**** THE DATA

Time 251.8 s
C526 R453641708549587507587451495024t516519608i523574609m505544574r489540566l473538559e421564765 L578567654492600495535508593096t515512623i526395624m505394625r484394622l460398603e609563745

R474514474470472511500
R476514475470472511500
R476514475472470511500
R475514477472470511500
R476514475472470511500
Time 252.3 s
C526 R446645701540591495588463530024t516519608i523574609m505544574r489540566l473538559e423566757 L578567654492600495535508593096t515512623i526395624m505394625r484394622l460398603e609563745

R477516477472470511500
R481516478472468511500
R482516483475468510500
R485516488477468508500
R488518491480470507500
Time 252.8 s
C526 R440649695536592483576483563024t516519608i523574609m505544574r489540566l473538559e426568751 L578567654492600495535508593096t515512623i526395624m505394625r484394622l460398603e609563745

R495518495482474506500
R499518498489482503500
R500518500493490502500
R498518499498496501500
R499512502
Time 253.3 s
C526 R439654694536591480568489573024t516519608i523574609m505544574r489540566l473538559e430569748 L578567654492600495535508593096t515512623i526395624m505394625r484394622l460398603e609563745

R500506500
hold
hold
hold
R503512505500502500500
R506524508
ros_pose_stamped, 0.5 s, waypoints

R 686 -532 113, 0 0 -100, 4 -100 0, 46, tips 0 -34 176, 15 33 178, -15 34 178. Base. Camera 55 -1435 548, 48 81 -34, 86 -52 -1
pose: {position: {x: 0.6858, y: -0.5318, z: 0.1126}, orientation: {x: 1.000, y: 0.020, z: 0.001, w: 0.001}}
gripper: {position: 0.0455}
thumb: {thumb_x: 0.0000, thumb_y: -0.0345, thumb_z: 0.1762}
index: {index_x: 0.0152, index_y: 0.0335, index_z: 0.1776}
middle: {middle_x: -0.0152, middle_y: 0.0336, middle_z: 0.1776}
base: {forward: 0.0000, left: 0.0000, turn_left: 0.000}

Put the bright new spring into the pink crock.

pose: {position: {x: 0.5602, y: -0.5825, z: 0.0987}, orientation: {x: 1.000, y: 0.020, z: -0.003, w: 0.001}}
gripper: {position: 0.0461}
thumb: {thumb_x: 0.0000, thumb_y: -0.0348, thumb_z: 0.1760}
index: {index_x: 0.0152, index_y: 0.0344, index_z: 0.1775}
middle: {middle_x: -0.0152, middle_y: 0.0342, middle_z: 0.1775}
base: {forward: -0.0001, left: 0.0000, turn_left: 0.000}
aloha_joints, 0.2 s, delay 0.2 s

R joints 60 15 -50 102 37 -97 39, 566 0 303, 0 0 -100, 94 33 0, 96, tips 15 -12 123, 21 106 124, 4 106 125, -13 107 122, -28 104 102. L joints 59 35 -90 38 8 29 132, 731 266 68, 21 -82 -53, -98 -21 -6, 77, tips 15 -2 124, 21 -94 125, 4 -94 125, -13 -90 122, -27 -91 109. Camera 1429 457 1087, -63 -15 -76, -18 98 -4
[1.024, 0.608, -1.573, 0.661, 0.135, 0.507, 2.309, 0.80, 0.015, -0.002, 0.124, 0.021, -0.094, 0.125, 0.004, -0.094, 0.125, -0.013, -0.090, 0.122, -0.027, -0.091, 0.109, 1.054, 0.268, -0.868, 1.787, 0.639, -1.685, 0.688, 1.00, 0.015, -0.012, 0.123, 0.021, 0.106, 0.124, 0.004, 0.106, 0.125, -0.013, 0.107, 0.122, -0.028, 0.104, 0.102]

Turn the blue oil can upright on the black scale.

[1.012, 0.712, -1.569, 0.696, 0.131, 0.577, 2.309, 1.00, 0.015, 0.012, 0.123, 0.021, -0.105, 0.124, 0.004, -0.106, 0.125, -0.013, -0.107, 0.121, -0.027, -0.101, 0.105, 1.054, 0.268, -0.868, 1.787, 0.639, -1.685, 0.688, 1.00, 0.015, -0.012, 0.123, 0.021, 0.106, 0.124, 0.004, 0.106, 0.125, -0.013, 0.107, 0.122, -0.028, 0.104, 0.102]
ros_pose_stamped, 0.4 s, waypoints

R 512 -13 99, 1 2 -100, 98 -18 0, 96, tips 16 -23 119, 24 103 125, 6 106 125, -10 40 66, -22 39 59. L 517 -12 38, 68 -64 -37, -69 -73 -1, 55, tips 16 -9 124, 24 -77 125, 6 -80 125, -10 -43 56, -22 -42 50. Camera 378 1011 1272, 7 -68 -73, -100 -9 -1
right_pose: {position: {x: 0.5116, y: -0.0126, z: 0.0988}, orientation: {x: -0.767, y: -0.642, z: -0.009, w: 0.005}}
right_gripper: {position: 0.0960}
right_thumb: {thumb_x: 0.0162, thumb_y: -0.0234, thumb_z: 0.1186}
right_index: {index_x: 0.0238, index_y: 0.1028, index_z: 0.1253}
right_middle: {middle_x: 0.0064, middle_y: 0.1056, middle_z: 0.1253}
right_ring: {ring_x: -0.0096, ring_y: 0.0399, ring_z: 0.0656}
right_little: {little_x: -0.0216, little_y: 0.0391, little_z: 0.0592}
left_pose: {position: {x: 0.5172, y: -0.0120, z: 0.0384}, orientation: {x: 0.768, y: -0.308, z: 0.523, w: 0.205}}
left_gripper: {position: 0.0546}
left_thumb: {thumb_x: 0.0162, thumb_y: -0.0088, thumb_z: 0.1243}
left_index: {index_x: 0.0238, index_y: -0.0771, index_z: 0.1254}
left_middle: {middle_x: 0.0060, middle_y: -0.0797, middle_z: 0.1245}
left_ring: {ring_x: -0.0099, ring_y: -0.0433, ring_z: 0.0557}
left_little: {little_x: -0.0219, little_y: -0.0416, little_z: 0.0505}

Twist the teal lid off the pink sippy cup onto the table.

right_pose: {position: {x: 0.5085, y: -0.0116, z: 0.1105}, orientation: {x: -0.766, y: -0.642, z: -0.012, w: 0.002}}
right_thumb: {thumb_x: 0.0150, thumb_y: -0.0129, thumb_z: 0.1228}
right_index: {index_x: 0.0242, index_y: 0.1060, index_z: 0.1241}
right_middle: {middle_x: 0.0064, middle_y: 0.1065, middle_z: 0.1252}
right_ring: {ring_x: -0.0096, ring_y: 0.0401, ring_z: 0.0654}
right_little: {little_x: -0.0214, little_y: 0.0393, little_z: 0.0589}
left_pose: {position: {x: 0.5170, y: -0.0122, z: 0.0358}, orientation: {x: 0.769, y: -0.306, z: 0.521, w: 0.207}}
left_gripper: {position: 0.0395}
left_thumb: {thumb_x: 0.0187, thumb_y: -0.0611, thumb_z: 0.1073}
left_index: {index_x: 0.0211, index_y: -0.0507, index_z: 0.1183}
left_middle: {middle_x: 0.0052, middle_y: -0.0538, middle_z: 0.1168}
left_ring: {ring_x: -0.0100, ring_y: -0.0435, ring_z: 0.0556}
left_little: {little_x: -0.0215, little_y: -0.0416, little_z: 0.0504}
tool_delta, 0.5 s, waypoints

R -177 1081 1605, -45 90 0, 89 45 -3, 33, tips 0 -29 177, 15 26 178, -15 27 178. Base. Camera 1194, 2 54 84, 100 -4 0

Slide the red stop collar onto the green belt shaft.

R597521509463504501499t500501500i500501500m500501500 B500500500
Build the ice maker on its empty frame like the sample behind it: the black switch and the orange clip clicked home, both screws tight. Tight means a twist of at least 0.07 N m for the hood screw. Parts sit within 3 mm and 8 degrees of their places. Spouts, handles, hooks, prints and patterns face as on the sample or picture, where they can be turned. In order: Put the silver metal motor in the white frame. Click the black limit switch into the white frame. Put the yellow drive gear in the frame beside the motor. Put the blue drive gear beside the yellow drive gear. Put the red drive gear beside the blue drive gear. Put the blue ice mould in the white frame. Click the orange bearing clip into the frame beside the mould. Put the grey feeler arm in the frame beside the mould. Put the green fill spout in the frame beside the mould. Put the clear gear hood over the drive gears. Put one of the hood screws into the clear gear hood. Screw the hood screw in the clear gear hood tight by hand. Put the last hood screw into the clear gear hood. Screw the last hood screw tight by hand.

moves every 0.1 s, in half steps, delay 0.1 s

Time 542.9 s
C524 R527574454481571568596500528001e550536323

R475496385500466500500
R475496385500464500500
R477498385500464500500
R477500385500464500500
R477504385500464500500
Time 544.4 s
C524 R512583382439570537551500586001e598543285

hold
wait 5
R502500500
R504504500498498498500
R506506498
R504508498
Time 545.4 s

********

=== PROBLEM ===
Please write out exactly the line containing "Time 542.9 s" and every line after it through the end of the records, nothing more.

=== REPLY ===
Time 542.9 s
C524 R527574454481571568596500528001e550536323

R475496385500466500500
R475496385500464500500
R477498385500464500500
R477500385500464500500
R477504385500464500500
Time 544.4 s
C524 R512583382439570537551500586001e598543285

hold
wait 5
R502500500
R504504500498498498500
R506506498
R504508498
Time 545.4 s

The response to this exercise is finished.